One night when I asked my husband what we should do about dinner, he said, “It’s Taco Tuesday. Let’s go out.” I nodded. Margaritas and homemade salsa sounded heavenly.

At the restaurant, we ordered and were waiting for our food to come when a little girl a few tables over exclaimed, “Look, Mommy. She doesn’t have any arms!” I glanced up to see the girl’s finger extended in our direction. The child’s mother noticed, too.

“Stop pointing,” the woman screeched. “You’ll make them feel uncomfortable.” The pitch of her words shook the place. Anyone who hadn’t noticed us before, did now.

“Why is everyone staring at us?” my 3-year-old son asked. “I don’t like it.”

I knew how he felt — I didn’t like it either.

We thought that with time, the attention would taper off. We were wrong about that, too. Those first few months, almost everywhere we went, there was pointing, gawking and general unkindness. It was mostly understandable coming from children, but adults were the worst offenders.

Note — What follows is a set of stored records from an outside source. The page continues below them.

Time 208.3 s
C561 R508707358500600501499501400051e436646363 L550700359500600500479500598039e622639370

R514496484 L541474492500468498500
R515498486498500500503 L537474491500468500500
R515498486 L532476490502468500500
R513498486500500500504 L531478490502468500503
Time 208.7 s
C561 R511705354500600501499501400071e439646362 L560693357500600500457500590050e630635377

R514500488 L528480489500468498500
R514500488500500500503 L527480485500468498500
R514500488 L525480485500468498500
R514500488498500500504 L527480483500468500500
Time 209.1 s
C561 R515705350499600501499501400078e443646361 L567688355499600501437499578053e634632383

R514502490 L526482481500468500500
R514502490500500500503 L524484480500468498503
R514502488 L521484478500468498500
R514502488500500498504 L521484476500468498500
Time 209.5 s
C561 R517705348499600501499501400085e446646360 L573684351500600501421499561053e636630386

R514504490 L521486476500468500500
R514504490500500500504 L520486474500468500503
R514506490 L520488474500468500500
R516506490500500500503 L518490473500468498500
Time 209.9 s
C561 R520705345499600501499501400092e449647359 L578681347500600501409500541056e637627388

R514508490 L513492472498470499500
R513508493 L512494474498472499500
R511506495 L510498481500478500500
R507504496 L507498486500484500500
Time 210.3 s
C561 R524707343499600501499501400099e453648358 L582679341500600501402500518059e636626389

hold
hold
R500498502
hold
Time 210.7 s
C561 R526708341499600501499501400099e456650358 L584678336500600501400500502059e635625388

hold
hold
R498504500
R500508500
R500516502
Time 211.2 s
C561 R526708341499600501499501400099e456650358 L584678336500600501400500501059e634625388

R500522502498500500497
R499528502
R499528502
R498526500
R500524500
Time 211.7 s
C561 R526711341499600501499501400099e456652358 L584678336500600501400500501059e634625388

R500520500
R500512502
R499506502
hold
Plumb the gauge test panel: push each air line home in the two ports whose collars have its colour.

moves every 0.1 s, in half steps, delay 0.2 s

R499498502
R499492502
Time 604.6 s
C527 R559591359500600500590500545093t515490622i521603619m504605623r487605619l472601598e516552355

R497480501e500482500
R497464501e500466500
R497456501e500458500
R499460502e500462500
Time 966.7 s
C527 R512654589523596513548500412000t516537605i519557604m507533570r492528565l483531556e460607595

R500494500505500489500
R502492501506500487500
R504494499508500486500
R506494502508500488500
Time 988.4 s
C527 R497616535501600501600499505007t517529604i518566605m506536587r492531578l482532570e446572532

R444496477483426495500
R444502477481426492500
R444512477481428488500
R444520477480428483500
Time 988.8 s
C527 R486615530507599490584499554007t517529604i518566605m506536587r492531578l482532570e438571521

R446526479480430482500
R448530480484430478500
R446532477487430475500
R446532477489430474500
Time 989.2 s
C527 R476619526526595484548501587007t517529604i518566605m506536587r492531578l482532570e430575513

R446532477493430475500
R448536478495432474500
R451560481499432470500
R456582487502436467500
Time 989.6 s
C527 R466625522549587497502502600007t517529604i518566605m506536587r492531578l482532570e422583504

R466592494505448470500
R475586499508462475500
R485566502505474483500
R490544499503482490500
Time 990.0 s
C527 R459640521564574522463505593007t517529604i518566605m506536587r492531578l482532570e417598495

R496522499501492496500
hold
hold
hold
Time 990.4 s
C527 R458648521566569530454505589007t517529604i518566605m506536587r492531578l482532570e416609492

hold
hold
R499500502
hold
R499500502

During a trip to the aquarium, my husband took my daughter to look at the multistory fish tank while my son and I stopped at another exhibit. When it was time to meet back up, coming around the corner, I saw a crowd gathered near the massive fish tank.

I took my son by the hand and quickened my pace. “Come on,” I said. “The diver must be in the tank feeding the fish.” We waded into the crowd, only to realize that the throngs weren’t looking at a diver — they were staring open-mouthed at our daughter, who had gotten out of the stroller and was pushing it with her chin while she scooted along on her bottom. When I looked at my husband for an explanation, he shrugged. “She wanted to,” he said.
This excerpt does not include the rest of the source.